PETA Recounts Its 2023 Work to Combat Animal Neglect, Homelessness

While Most Groups Reduced Services, PETA Spent Almost $3 Million Feeding, ‘Fixing,’ and Funding Veterinary Care for Animals in Virginia and North Carolina

NORFOLK, Va., Jan. 31, 2024 /PRNewswire/ — While many animal shelters and veterinary clinics reduced services as a result of widespread workforce shortages, PETA’s mobile spay/neuter clinics and fieldwork never stopped distributing free services—including deliveries of food, doghouses, straw bedding, and supplies to dogs kept penned or chained outside 24/7; counseling and veterinary care to allow people to keep animals they were on the verge of giving up; and end-of-life relief for fixed-income families with seriously ill, old, or aggressive animals.

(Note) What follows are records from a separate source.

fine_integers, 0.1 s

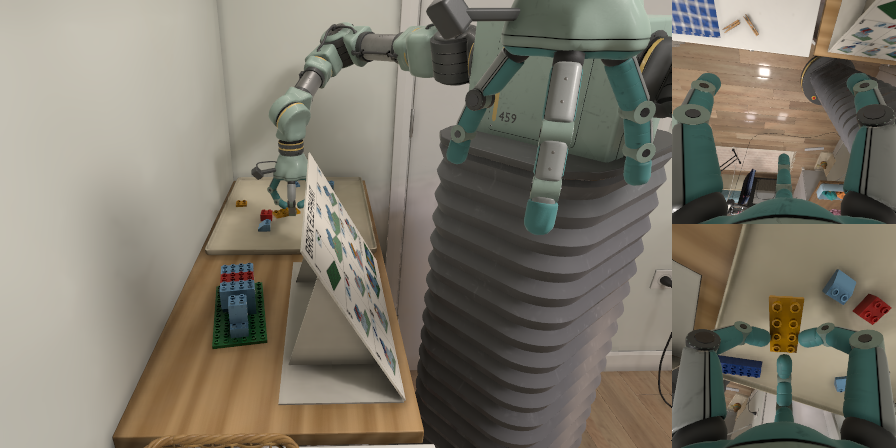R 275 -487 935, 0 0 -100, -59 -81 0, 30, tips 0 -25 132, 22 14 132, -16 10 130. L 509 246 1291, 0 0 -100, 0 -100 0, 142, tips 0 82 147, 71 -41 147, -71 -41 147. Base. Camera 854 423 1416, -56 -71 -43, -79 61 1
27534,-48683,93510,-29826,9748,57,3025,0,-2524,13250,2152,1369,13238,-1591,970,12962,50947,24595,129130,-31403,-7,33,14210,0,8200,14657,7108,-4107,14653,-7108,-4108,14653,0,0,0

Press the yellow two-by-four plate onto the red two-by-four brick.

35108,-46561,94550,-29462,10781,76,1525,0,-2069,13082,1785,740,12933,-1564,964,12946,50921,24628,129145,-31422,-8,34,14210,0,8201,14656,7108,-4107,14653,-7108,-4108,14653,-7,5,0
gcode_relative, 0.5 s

Watch some of PETA’s community work here.

PETA is urgently appealing to government officials and the public to help end the homeless-animal crisis via prevention: spaying or neutering, helping others do the same, adopting instead of buying animals, and reporting neglect. Millions of dogs and cats enter U.S. animal shelters annually—and many others are abandoned to suffer and die on the streets, particularly now, when many shelters are turning away animals.

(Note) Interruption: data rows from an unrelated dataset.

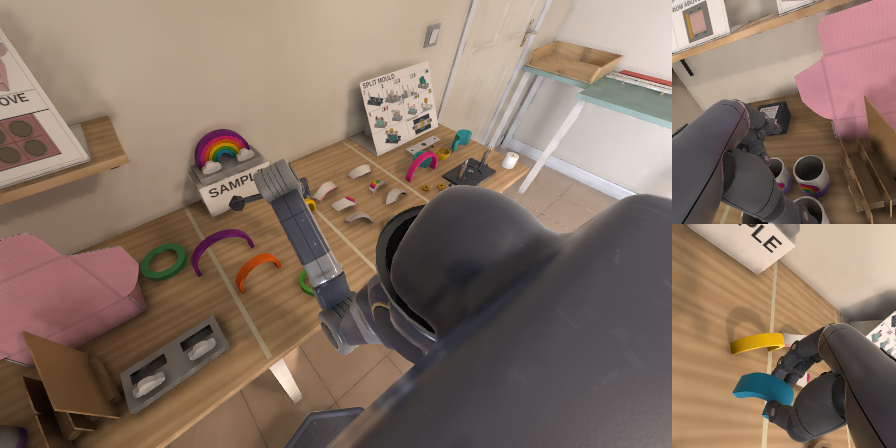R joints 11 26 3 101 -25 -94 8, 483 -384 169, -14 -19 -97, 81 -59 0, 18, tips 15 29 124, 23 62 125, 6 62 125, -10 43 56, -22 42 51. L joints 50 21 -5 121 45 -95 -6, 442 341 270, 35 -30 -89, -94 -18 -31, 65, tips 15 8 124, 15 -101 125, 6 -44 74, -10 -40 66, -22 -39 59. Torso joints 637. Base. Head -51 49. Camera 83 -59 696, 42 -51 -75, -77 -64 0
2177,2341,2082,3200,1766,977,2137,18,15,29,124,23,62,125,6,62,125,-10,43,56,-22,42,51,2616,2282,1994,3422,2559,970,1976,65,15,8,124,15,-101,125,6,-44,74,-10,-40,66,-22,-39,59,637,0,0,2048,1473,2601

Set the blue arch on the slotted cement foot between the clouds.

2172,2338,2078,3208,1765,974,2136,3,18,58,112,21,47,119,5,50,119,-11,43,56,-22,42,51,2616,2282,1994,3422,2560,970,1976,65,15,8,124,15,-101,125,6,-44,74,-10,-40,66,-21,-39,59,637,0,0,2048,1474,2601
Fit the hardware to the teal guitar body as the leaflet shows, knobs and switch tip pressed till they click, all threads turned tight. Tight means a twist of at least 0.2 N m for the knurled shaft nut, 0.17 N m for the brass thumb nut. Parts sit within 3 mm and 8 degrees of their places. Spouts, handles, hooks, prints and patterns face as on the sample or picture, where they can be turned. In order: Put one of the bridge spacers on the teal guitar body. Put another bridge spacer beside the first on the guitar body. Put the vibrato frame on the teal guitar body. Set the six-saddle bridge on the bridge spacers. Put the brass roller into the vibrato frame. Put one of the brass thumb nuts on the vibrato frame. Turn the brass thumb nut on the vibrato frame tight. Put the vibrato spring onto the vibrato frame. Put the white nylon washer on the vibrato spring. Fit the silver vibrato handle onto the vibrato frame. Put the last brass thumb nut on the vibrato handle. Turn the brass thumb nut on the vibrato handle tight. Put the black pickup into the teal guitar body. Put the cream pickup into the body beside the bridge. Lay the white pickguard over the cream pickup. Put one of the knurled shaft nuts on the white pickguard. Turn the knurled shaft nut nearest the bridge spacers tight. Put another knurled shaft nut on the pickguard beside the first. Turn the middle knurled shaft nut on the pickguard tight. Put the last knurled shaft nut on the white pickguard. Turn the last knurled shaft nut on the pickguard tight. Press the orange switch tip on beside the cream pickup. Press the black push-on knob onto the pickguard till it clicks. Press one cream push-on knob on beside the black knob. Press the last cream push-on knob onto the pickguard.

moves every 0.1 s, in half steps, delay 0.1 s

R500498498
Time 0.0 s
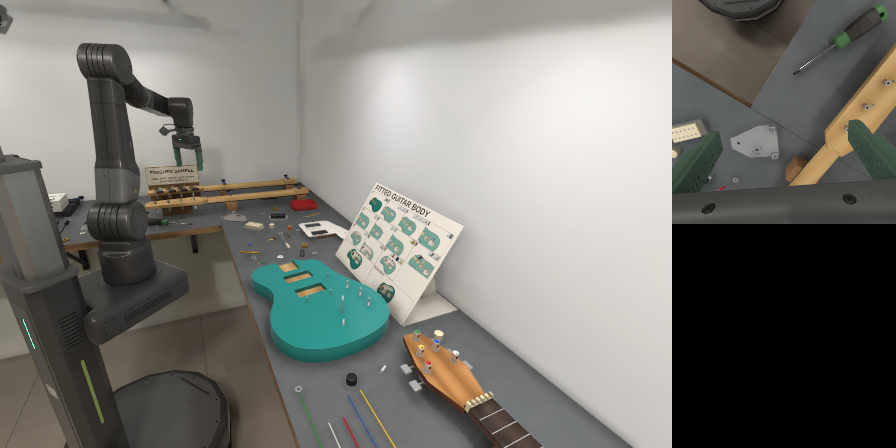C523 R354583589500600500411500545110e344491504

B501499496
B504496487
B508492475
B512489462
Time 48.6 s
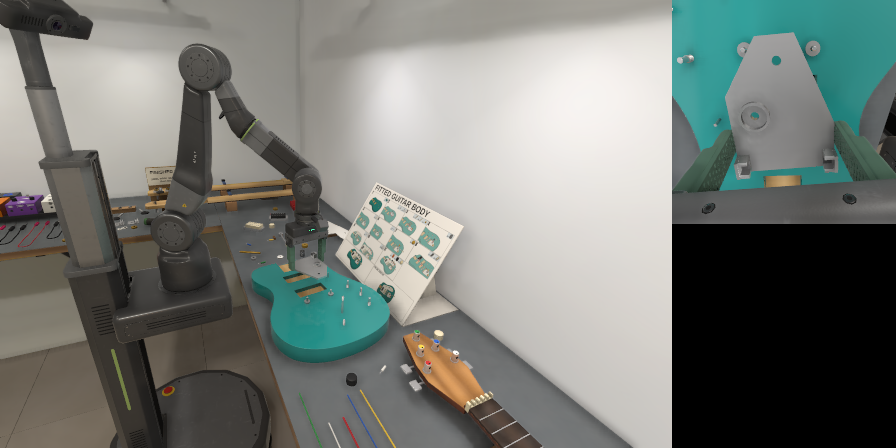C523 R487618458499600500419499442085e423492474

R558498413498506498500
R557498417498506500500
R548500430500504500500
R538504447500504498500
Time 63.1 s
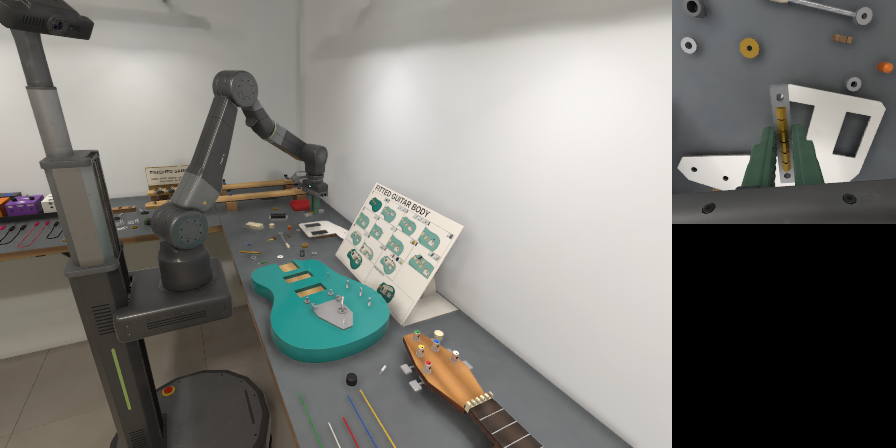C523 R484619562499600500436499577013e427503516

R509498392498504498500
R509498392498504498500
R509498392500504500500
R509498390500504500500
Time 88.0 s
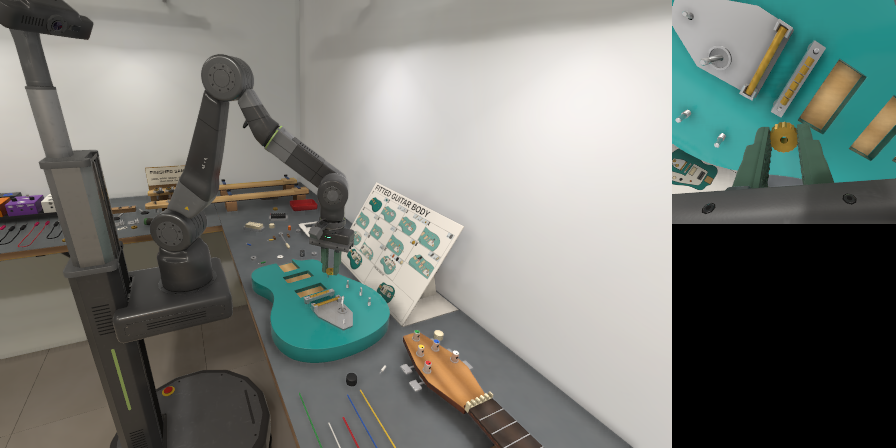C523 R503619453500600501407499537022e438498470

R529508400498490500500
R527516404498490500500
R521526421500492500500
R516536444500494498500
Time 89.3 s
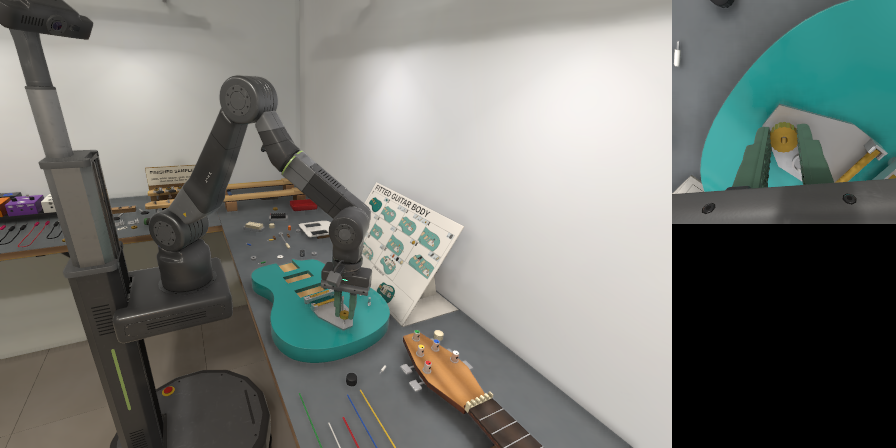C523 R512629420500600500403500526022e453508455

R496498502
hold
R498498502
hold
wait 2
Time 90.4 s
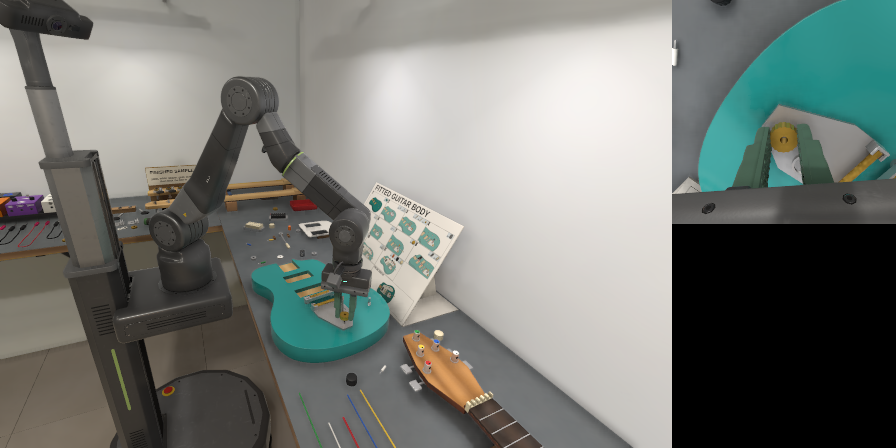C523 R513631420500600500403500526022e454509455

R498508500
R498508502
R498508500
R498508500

In 2023, PETA’s work in underserved areas included the following:

  • “Fixing” more than 11,870 animals on its mobile clinics, preventing millions from being born into homelessness
  • Providing more than 7,000 dogs kept chained or penned outside 24/7 with free flea and flystrike prevention, water, food, and a toy
  • Placing over 725 animals in loving homes or transferring them to placement partner shelters for adoption
  • Providing more than 3,000 families with free counseling services and veterinary care for animals
  • Delivering some 200 free sturdy doghouses and straw bedding to dogs tethered or penned outside 24/7
  • Transporting for free nearly 750 animals to and from its clinics for guardians without transportation

“PETA works hard to ensure that every animal born has a loving home with guardians who cherish, respect, and treat them as individuals, but we can’t do this alone,” says PETA Senior Vice President Daphna Nachminovitch. “Everyone can save lives by sterilizing their dogs and cats, helping pass anti-tethering laws, and always choosing to adopt—never shop.”

PETA is the only open-admission animal shelter in the region that takes in all animals—without restrictions, appointments, waiting lists, or admission fees.

PETA points out that Every Animal Is Someone. For more information, please visit PETA.org or follow the group on X (formerly Twitter), Facebook, or Instagram.

Cision View original content:https://www.prnewswire.com/news-releases/peta-recounts-its-2023-work-to-combat-animal-neglect-homelessness-302049640.html

SOURCE People for the Ethical Treatment of Animals (PETA)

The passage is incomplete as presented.